Articles by, about, or with Rafe Martin

“What is a Writer?”, by Rafe Martin

An earlier version of this article appeared in the February 1998 edition of the online journal Wordwright.

What is a writer? Or when is someone a writer? That’s how the question actually appeared in my own internal thesaurus-dictionary for I had already written four or five award-winning children’s books before it began to dawn on me, “Maybe I can be a writer.” And it took me even longer to be able to actually say, “I am a writer.” For “writer”to me was such a charged, archetypal word. Like a mantle of gold, like the white bronze poet’s rod of the ancient Irish bards, it seemed there must be some special preparation, some sign, some certificate that makes it clear, and shows one’s worthiness—“Yes, you are a writer!” Or at least, “Now you are truly a writer.” After all, you need proper certification to teach little children and to operate a motor vehicle. Why not the same kind of healthy acknowledgment for the writer?

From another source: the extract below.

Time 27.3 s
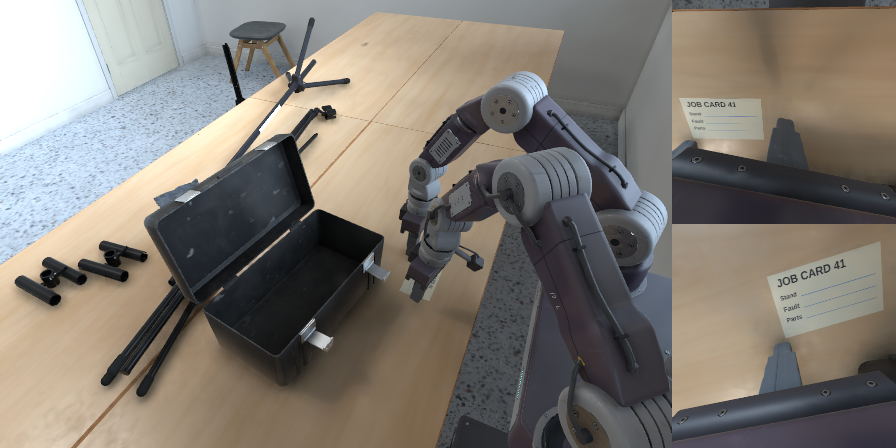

Forget it. Writers create their own certificate. Each alone, forges their own certification—stolen moments sequestered to work on a phrase, a line, a letter, “the book.” The awful anxiety when revealing “the work” to a friend, let alone the world. The nagging need to, “get it down”—to capture or express thoughts, experiences, emotions, ideas—in actual, specific words.

A writer, writes. Like a silent signal, the trace of fever, the glint of hidden passion revealed, it will emerge. Oh it will! Beware, I tell you! Even your e-mails will subtly give you away. For they will read as if whoever wrote them actually cared for the words! Or, maybe it will emerge in your conversations; the language twists around upon itself in interesting patterns to form, not just concepts, but clear images in the listener’s mind. Too late. You’ve been spotted. You can’t run and you can’t hide.

You’re already a writer. So you might as well let the beast out to have its way with you, your friends, family, and the world. You are sick, my friend, and the prescription is clear—find some time each week, minutes or hours, it won’t matter which, and write. Aha. You are a writer.